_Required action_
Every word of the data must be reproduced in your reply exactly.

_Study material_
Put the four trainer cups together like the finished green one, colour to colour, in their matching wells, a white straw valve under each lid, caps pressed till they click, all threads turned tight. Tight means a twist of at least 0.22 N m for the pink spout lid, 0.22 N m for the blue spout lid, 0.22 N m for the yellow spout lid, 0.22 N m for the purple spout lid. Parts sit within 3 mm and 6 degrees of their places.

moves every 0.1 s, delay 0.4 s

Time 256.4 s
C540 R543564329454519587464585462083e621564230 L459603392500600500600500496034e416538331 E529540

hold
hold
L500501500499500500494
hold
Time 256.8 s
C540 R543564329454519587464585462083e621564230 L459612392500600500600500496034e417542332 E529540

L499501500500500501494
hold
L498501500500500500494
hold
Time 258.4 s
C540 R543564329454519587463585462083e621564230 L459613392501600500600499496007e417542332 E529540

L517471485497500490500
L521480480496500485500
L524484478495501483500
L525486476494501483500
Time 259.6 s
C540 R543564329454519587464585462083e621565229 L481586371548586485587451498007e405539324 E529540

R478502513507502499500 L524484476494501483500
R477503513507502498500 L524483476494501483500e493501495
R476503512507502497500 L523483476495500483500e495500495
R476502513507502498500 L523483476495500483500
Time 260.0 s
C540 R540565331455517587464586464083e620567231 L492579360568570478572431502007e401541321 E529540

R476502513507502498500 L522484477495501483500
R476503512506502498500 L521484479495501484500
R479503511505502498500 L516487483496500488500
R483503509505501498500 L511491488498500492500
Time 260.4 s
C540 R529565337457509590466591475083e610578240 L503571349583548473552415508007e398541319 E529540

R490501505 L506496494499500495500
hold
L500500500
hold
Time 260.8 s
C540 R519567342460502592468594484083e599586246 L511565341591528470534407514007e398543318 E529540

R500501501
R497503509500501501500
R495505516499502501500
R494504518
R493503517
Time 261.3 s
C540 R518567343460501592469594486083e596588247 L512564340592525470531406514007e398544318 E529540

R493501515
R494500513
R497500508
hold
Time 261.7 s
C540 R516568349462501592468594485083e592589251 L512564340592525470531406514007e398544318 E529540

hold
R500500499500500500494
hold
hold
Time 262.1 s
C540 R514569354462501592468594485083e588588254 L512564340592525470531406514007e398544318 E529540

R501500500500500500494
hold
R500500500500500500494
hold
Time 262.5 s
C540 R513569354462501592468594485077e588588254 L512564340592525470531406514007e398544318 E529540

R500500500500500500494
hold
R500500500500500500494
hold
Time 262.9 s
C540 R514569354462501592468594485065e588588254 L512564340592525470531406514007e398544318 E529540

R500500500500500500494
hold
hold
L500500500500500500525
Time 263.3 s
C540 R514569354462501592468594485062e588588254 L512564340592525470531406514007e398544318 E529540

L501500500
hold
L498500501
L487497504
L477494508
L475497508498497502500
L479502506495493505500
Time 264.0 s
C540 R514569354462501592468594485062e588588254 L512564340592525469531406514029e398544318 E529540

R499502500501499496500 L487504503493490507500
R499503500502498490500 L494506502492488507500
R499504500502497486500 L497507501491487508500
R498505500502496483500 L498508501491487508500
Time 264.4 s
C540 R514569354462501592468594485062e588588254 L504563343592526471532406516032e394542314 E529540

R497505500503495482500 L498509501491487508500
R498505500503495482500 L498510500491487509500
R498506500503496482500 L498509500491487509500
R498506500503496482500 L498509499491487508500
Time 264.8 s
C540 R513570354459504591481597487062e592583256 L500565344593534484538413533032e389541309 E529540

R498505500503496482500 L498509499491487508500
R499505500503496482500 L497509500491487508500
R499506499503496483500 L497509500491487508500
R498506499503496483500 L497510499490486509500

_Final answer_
Put the four trainer cups together like the finished green one, colour to colour, in their matching wells, a white straw valve under each lid, caps pressed till they click, all threads turned tight. Tight means a twist of at least 0.22 N m for the pink spout lid, 0.22 N m for the blue spout lid, 0.22 N m for the yellow spout lid, 0.22 N m for the purple spout lid. Parts sit within 3 mm and 6 degrees of their places.

moves every 0.1 s, delay 0.4 s

Time 256.4 s
C540 R543564329454519587464585462083e621564230 L459603392500600500600500496034e416538331 E529540

hold
hold
L500501500499500500494
hold
Time 256.8 s
C540 R543564329454519587464585462083e621564230 L459612392500600500600500496034e417542332 E529540

L499501500500500501494
hold
L498501500500500500494
hold
Time 258.4 s
C540 R543564329454519587463585462083e621564230 L459613392501600500600499496007e417542332 E529540

L517471485497500490500
L521480480496500485500
L524484478495501483500
L525486476494501483500
Time 259.6 s
C540 R543564329454519587464585462083e621565229 L481586371548586485587451498007e405539324 E529540

R478502513507502499500 L524484476494501483500
R477503513507502498500 L524483476494501483500e493501495
R476503512507502497500 L523483476495500483500e495500495
R476502513507502498500 L523483476495500483500
Time 260.0 s
C540 R540565331455517587464586464083e620567231 L492579360568570478572431502007e401541321 E529540

R476502513507502498500 L522484477495501483500
R476503512506502498500 L521484479495501484500
R479503511505502498500 L516487483496500488500
R483503509505501498500 L511491488498500492500
Time 260.4 s
C540 R529565337457509590466591475083e610578240 L503571349583548473552415508007e398541319 E529540

R490501505 L506496494499500495500
hold
L500500500
hold
Time 260.8 s
C540 R519567342460502592468594484083e599586246 L511565341591528470534407514007e398543318 E529540

R500501501
R497503509500501501500
R495505516499502501500
R494504518
R493503517
Time 261.3 s
C540 R518567343460501592469594486083e596588247 L512564340592525470531406514007e398544318 E529540

R493501515
R494500513
R497500508
hold
Time 261.7 s
C540 R516568349462501592468594485083e592589251 L512564340592525470531406514007e398544318 E529540

hold
R500500499500500500494
hold
hold
Time 262.1 s
C540 R514569354462501592468594485083e588588254 L512564340592525470531406514007e398544318 E529540

R501500500500500500494
hold
R500500500500500500494
hold
Time 262.5 s
C540 R513569354462501592468594485077e588588254 L512564340592525470531406514007e398544318 E529540

R500500500500500500494
hold
R500500500500500500494
hold
Time 262.9 s
C540 R514569354462501592468594485065e588588254 L512564340592525470531406514007e398544318 E529540

R500500500500500500494
hold
hold
L500500500500500500525
Time 263.3 s
C540 R514569354462501592468594485062e588588254 L512564340592525470531406514007e398544318 E529540

L501500500
hold
L498500501
L487497504
L477494508
L475497508498497502500
L479502506495493505500
Time 264.0 s
C540 R514569354462501592468594485062e588588254 L512564340592525469531406514029e398544318 E529540

R499502500501499496500 L487504503493490507500
R499503500502498490500 L494506502492488507500
R499504500502497486500 L497507501491487508500
R498505500502496483500 L498508501491487508500
Time 264.4 s
C540 R514569354462501592468594485062e588588254 L504563343592526471532406516032e394542314 E529540

R497505500503495482500 L498509501491487508500
R498505500503495482500 L498510500491487509500
R498506500503496482500 L498509500491487509500
R498506500503496482500 L498509499491487508500
Time 264.8 s
C540 R513570354459504591481597487062e592583256 L500565344593534484538413533032e389541309 E529540

R498505500503496482500 L498509499491487508500
R499505500503496482500 L497509500491487508500
R499506499503496483500 L497509500491487508500
R498506499503496483500 L497510499490486509500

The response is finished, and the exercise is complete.